Frame checksum mismatches
{
"event_type": "frame_checksum_mismatch",
"frame_idx": 42,
"expected": "0xdeadbeef00000000",
"actual": "0xcafef00d00000000"
}Severity 2. The first occurrence is usually the smoking gun for a
render regression.
Contract violations
Events with event_type in
{"contract_violation", "invariant_break", "validator_failure"}.
Severity 2. The expected/actual fields contain the specific
invariant that broke.
Degradation cascade
Events with event_type == "degradation_event" whose to_tier
indicates a downgrade (Full → SimpleBorders / NoColors / TextOnly —
see frame budget). Severity 1.
Guard breaches
Events with event_type == "conformal_frame_guard" whose verdict is
"breach". Severity 1 (repeated breaches cluster into a single
signal with a count).
Resize storms
Events with event_type == "resize_decision" whose coalesce
outcome indicates unhandled chaos. Severity 1.
Case-level failure
The script reads meta/case_results.json; every case with
status: "failed" becomes a severity-2 signal, annotated with the
case’s artifact_dir and the events_pointer into the JSONL.
Output shapes
Compact (default)
Replay Triage: doctor_failure_seed0
Run root: /tmp/doctor_frankentui/e2e/failure_20260423T000000Z
Signals (top 8)
---------------
[ERROR] frame checksum diverged at index 42
event_type=frame_captured case=case_003 step=resize_storm
expected={"checksum":"0xdeadbeef00000000"}
actual ={"checksum":"0xcafef00d00000000"}
pointers:
meta/events.jsonl#L4812
cases/case_003/frame_42.txt
[WARN] degradation downgrade Full -> NoColors (budget p99 breach)
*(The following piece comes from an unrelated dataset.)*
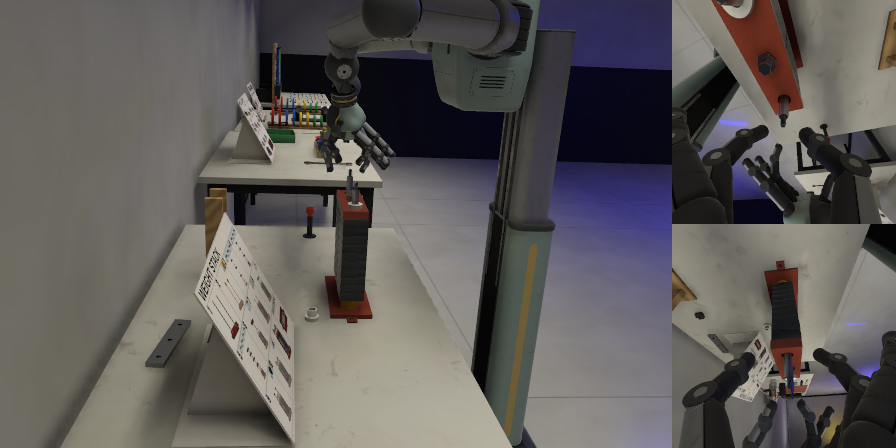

event_type=degradation_event case=case_003 step=resize_storm
expected={"tier":"Full"}
actual ={"tier":"NoColors","reason":"conformal_frame_guard_breach"}
pointers:
meta/events.jsonl#L4740
…
Timeline (last 40 events)
-------------------------
…Structured (--output-json)
The JSON report mirrors the compact output but is trivially
machine-readable. It is the same shape used for
meta/replay_triage_report.json in a failure-path run — see
artifacts.
python3 ./scripts/doctor_frankentui_replay_triage.py \
--run-root /tmp/doctor_frankentui/e2e/failure_20260423T000000Z \
--output-json /tmp/triage.json \
--max-signals 8
jq '.signals[0]' /tmp/triage.jsonTypical triage loop
Run the failure flow
./scripts/doctor_frankentui_failure_e2e.shArtifacts land under /tmp/doctor_frankentui/e2e/failure_<ts>/.
Run triage
python3 ./scripts/doctor_frankentui_replay_triage.py \
--run-root /tmp/doctor_frankentui/e2e/failure_<ts> \
--max-signals 8Follow the pointers
For each severity-2 signal, open its first pointers[] entry.
That’s almost always the event where reality diverged from expectation.
# JSON pointer form: meta/events.jsonl#L4812
sed -n '4805,4820p' meta/events.jsonl | jq .Grep the broader context
Cross-reference with the grep recipes in evidence grep patterns — the event right before the failure is usually the cause.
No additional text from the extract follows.